I am somewhat irritated at the way that Rearden mourns poor Wet Nurse (Tony!). Now that Wet Nurse is dead, Rearden suddenly knows that Tony’s mother was a devoted and caring woman, and that Tony’s teachers constantly berated him for ever thinking. Luckily, being shot in the chest and then crawling through the mud in order to warn him is sufficient to earn him enough respect to be called by name. Isn’t that nice?
Anyway, Rearden blames humanity as a whole for Tony’s loss, due to the way it teaches the children to not think.*** He thinks it is humanity’s responsibility to raise the next generation right, and yet somehow manages to exclude himself. Wasn’t it his responsibility to speak the truth, too? Not just to know the truth, but to speak it and to tell people, so that they had the option to pick it? If so, it doesn’t occur to him. He takes no personal responsibility for the lack of education or the suppression of intelligence.
Writing up this chapter really helped bring one of my opinions into sharp focus: we are all responsible for fostering intelligence, knowledge, and rationality in each other. If we want to live in a rational world, then we have to actively promote rationality. Hank Rearden hadn’t done so before and fails to acknowledge that lack in the past, but at least he finally spoke directly to the people he considered irrational and let them know where their logical flaws were. It was only a little and it was quite late, but I don’t even care: it may have been a baby step but it was a step. Yay for Rearden.

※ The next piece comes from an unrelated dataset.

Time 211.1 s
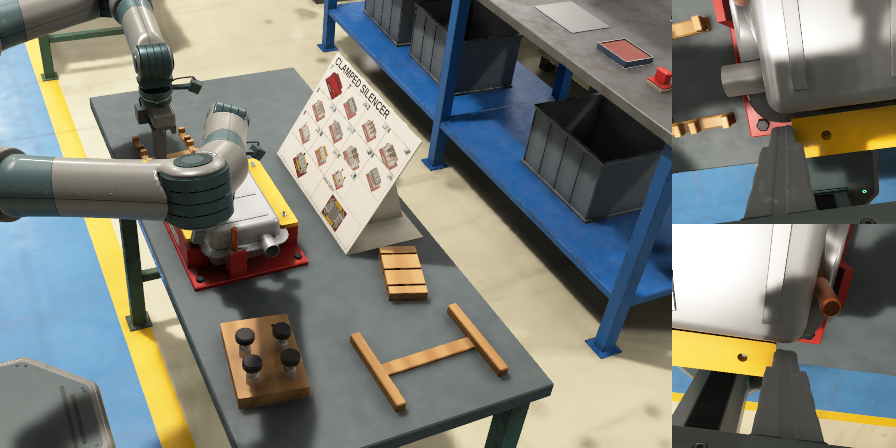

* This is exactly the advice given to bullied kids: don’t give bullies the reaction they’re seeking and they’ll leave you alone. One problem with that advice is that it’s really hard to fake not caring. Rearden, in this chapter, has been worn down sufficiently that he cares very little and is more curious than he is worried.

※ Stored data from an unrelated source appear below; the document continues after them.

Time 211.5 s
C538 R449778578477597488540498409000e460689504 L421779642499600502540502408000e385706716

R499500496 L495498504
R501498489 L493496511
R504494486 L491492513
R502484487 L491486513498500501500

** There’s a reason “forgive and forget” is a phrase, and it’s not because they mean the same thing. Even if Rearden decided for some reason to forgive them, it hardly seems likely he’d forget what they had done, especially since they seem determined to rub his nose in their disgust of him even as they beg.
I’m also still not sure why Rearden ever married Lillian in the first place. Or, for that matter, where she came from. Where is her family? Under what circumstances did she even meet Rearden if she doesn’t have a birth family of her own? Sure Jim Taggart met Cheryl at a shop, but I’d assumed that Rearden met Lillian at an upscale social event.
*** I’m unsure what a Randian educational system would be like if it is purely rational but does not involve teachers telling students to listen to the teachers rather than assuming that they already know the answers. Maybe it’s to just throwing the kids out into the work force to sink or swim on their own?